Digital computers are power-hungry and largely intolerant of damaged components, making them potentially difficult tools for energy-limited autonomous agents in uncertain environments. Recently developed Contrastive Local Learning Networks (CLLNs) - analog networks of self-adjusting nonlinear resistors - are inherently low-power and robust to physical damage, but were constructed to perform supervised learning. In this work we demonstrate success on two simple RL problems using Q-learning adapted for simulated CLLNs. Doing so makes explicit the components (beyond the network being trained) required to enact various tools in the RL toolbox, some of which (policy function and value function) are more natural in this system than others (replay buffer). We discuss assumptions such as the physical safety that digital hardware requires, CLLNs can forgo, and biological systems cannot rely on, and highlight secondary goals that are important in biology and trainable in CLLNs, but make little sense in digital computers.

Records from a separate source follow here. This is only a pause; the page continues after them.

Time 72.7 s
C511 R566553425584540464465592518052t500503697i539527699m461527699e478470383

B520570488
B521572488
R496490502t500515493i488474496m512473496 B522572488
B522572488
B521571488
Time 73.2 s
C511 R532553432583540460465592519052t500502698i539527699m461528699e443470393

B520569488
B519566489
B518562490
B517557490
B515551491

While digital computers are powerful, they suffer from high energy consumption and intolerance to component damage, which poses challenges for their use as autonomous intelligent agents in energy-limited and uncertain environments. This paper investigates Contrastive Local Learning Networks (CLLNs)—analog networks composed of self-regulating nonlinear resistors—for reinforcement learning tasks. CLLNs naturally exhibit low power consumption and robustness to physical damage, but have previously been used only for supervised learning. The authors successfully adapted Q-learning to simulated CLLNs to solve two simple reinforcement learning problems and clarified the components required to implement various tools in the RL toolkit. Policy functions and value functions are more naturally implemented in this system, while experience replay buffers are less natural.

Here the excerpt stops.